The prospect of Donald Trump winning the US presidency represents a global threat on a par with jihadist militancy destabilizing the world economy, the Economist Intelligence Unit (EIU) said.
In the latest version of its Global Risk assessment, the British research group ranked victory for the US Republican front runner at 12 on an index where the current top threat is a Chinese economic “hard landing” rated 20.
Justifying the threat level, the EIU highlighted the tycoon’s alienation toward China as well as his comments on Muslim extremism, saying a proposal to stop Muslims from entering the US would be a “potent recruitment tool for jihadi groups.”
It also raised the specter of a trade war under a Trump presidency and said his policies “tend to be prone to constant revision.”
“He has been exceptionally hostile towards free trade, including notably NAFTA [the North American Free Trade Agreement], and has repeatedly labelled China as a ‘currency manipulator,’” it said. “He has also taken an exceptionally right-wing stance on the Middle East and jiadhi terrorism, including, among other things, advocating the killing of families of terrorists and launching a land incursion into Syria to wipe out IS [Islamic State group].”

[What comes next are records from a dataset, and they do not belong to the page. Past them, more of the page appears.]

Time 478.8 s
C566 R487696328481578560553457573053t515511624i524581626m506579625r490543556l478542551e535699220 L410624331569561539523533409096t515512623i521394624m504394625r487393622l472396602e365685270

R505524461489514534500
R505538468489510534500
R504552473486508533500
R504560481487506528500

By comparison it gave a possible armed clash in the South China Sea an eight — the same as the threat posed by Britain leaving the EU — and ranked an emerging market debt crisis at 16.
A Trump victory, it said, would at least scupper the Trans-Pacific Partnership between the US and 11 other American and Asian states signed last month, while “his hostile attitude to free trade, and alienation of Mexico and China in particular, could escalate rapidly into a trade war.”

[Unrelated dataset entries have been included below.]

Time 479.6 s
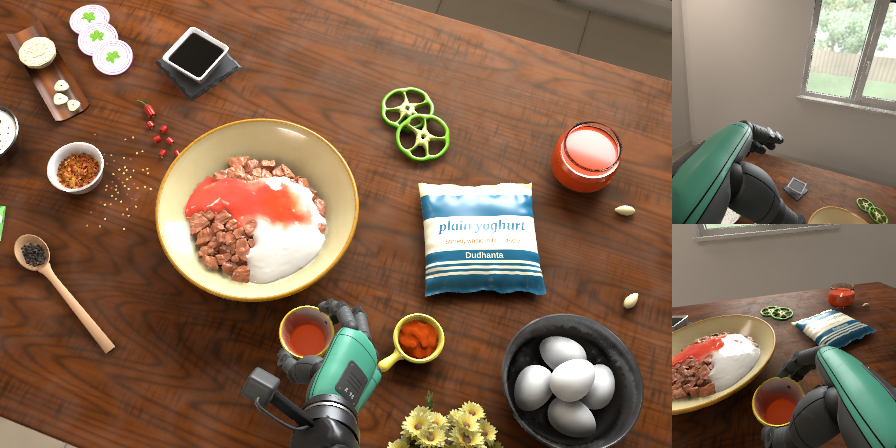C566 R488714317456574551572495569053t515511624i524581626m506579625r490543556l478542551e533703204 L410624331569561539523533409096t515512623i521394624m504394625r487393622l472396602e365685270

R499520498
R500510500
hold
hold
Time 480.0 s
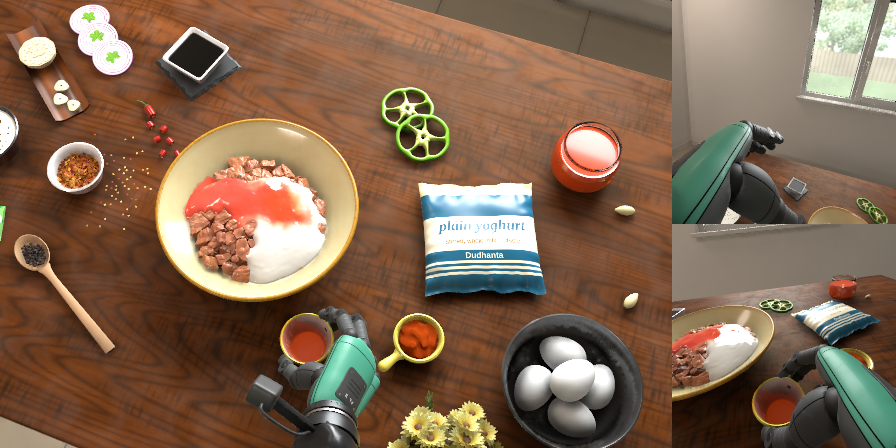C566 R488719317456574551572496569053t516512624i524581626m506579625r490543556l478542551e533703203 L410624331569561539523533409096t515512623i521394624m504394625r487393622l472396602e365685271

“There are risks to this forecast, especially in the event of a terrorist attack on US soil or a sudden economic downturn,” it added.
However, the EIU said it did not expect Trump to defeat his most likely Democratic opponent, former US secretary of state Hillary Rodham Clinton, in an election, adding that the US Congress would likely block some of his more radical proposals if he won November’s election.
Rated at 12 alongside the prospect of a Trump presidency was the threat of the Islamic State, which the EIU said risked ending a five-year bull run on US and European stock markets if terrorist attacks escalated.
In related news, Fox News on Wednesday said it has canceled the Republican presidential debate scheduled for next week in Utah after Trump told the network he would not participate.
Trump, who has clashed with Fox News throughout his campaign, told the network in an interview on Wednesday he would not appear at the event, scheduled for Monday, because he thought the Republicans had “had enough debates.”
Ohio Governor John Kasich said afterward he would also skip the debate unless Trump changed his mind and decided to attend.
US Senator Ted Cruz of Texas, the third remaining Republican candidate seeking the party’s nomination for the Nov. 8 presidential election, criticized Trump on Twitter, calling him #DuckingDonald and urging his supporters to tell Trump to attend.
“He’s scared to debate,” Cruz said in an interview on Fox News. “He’s afraid of being challenged.”